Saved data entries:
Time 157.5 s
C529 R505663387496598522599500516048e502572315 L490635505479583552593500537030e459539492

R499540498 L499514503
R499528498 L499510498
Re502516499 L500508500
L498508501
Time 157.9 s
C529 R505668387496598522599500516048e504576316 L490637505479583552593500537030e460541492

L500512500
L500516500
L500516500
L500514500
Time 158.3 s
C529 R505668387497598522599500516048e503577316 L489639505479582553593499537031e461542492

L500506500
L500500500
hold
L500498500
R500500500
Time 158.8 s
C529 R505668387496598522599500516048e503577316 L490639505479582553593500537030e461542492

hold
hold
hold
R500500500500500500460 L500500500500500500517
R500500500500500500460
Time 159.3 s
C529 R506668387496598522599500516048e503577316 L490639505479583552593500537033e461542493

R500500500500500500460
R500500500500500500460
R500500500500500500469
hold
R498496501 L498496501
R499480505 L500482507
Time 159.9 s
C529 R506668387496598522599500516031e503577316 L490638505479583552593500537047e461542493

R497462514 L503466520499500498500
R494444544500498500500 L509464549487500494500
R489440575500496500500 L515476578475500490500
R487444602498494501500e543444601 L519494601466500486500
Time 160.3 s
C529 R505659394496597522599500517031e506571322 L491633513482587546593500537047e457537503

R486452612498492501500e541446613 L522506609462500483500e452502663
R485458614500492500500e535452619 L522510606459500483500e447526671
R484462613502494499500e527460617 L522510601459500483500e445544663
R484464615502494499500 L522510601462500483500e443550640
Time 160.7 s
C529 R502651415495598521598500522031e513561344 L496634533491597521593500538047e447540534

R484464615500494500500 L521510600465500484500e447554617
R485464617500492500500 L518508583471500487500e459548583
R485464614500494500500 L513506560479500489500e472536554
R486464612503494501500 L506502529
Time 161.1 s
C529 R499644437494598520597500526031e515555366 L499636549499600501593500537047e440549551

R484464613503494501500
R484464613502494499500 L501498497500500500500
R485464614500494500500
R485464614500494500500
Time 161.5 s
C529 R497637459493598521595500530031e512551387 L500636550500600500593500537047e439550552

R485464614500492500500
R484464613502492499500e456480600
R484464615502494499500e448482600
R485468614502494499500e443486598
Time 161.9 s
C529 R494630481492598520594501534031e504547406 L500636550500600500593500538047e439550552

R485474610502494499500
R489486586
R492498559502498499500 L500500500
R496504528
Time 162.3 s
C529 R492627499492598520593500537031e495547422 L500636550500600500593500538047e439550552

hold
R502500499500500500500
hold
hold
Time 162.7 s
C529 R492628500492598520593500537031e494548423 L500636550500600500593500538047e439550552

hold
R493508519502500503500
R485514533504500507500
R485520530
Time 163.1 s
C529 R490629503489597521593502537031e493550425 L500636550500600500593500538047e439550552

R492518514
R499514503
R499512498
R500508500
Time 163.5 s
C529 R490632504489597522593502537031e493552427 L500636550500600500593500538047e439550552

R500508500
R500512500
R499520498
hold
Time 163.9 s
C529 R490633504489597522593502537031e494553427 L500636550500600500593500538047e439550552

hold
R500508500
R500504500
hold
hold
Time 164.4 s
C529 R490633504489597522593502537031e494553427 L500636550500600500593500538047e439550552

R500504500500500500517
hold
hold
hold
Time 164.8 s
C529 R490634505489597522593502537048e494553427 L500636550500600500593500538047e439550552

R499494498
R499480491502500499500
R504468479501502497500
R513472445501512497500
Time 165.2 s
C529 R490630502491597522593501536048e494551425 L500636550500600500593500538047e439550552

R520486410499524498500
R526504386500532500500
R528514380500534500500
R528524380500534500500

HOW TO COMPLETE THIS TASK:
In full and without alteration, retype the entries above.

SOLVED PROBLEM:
Time 157.5 s
C529 R505663387496598522599500516048e502572315 L490635505479583552593500537030e459539492

R499540498 L499514503
R499528498 L499510498
Re502516499 L500508500
L498508501
Time 157.9 s
C529 R505668387496598522599500516048e504576316 L490637505479583552593500537030e460541492

L500512500
L500516500
L500516500
L500514500
Time 158.3 s
C529 R505668387497598522599500516048e503577316 L489639505479582553593499537031e461542492

L500506500
L500500500
hold
L500498500
R500500500
Time 158.8 s
C529 R505668387496598522599500516048e503577316 L490639505479582553593500537030e461542492

hold
hold
hold
R500500500500500500460 L500500500500500500517
R500500500500500500460
Time 159.3 s
C529 R506668387496598522599500516048e503577316 L490639505479583552593500537033e461542493

R500500500500500500460
R500500500500500500460
R500500500500500500469
hold
R498496501 L498496501
R499480505 L500482507
Time 159.9 s
C529 R506668387496598522599500516031e503577316 L490638505479583552593500537047e461542493

R497462514 L503466520499500498500
R494444544500498500500 L509464549487500494500
R489440575500496500500 L515476578475500490500
R487444602498494501500e543444601 L519494601466500486500
Time 160.3 s
C529 R505659394496597522599500517031e506571322 L491633513482587546593500537047e457537503

R486452612498492501500e541446613 L522506609462500483500e452502663
R485458614500492500500e535452619 L522510606459500483500e447526671
R484462613502494499500e527460617 L522510601459500483500e445544663
R484464615502494499500 L522510601462500483500e443550640
Time 160.7 s
C529 R502651415495598521598500522031e513561344 L496634533491597521593500538047e447540534

R484464615500494500500 L521510600465500484500e447554617
R485464617500492500500 L518508583471500487500e459548583
R485464614500494500500 L513506560479500489500e472536554
R486464612503494501500 L506502529
Time 161.1 s
C529 R499644437494598520597500526031e515555366 L499636549499600501593500537047e440549551

R484464613503494501500
R484464613502494499500 L501498497500500500500
R485464614500494500500
R485464614500494500500
Time 161.5 s
C529 R497637459493598521595500530031e512551387 L500636550500600500593500537047e439550552

R485464614500492500500
R484464613502492499500e456480600
R484464615502494499500e448482600
R485468614502494499500e443486598
Time 161.9 s
C529 R494630481492598520594501534031e504547406 L500636550500600500593500538047e439550552

R485474610502494499500
R489486586
R492498559502498499500 L500500500
R496504528
Time 162.3 s
C529 R492627499492598520593500537031e495547422 L500636550500600500593500538047e439550552

hold
R502500499500500500500
hold
hold
Time 162.7 s
C529 R492628500492598520593500537031e494548423 L500636550500600500593500538047e439550552

hold
R493508519502500503500
R485514533504500507500
R485520530
Time 163.1 s
C529 R490629503489597521593502537031e493550425 L500636550500600500593500538047e439550552

R492518514
R499514503
R499512498
R500508500
Time 163.5 s
C529 R490632504489597522593502537031e493552427 L500636550500600500593500538047e439550552

R500508500
R500512500
R499520498
hold
Time 163.9 s
C529 R490633504489597522593502537031e494553427 L500636550500600500593500538047e439550552

hold
R500508500
R500504500
hold
hold
Time 164.4 s
C529 R490633504489597522593502537031e494553427 L500636550500600500593500538047e439550552

R500504500500500500517
hold
hold
hold
Time 164.8 s
C529 R490634505489597522593502537048e494553427 L500636550500600500593500538047e439550552

R499494498
R499480491502500499500
R504468479501502497500
R513472445501512497500
Time 165.2 s
C529 R490630502491597522593501536048e494551425 L500636550500600500593500538047e439550552

R520486410499524498500
R526504386500532500500
R528514380500534500500
R528524380500534500500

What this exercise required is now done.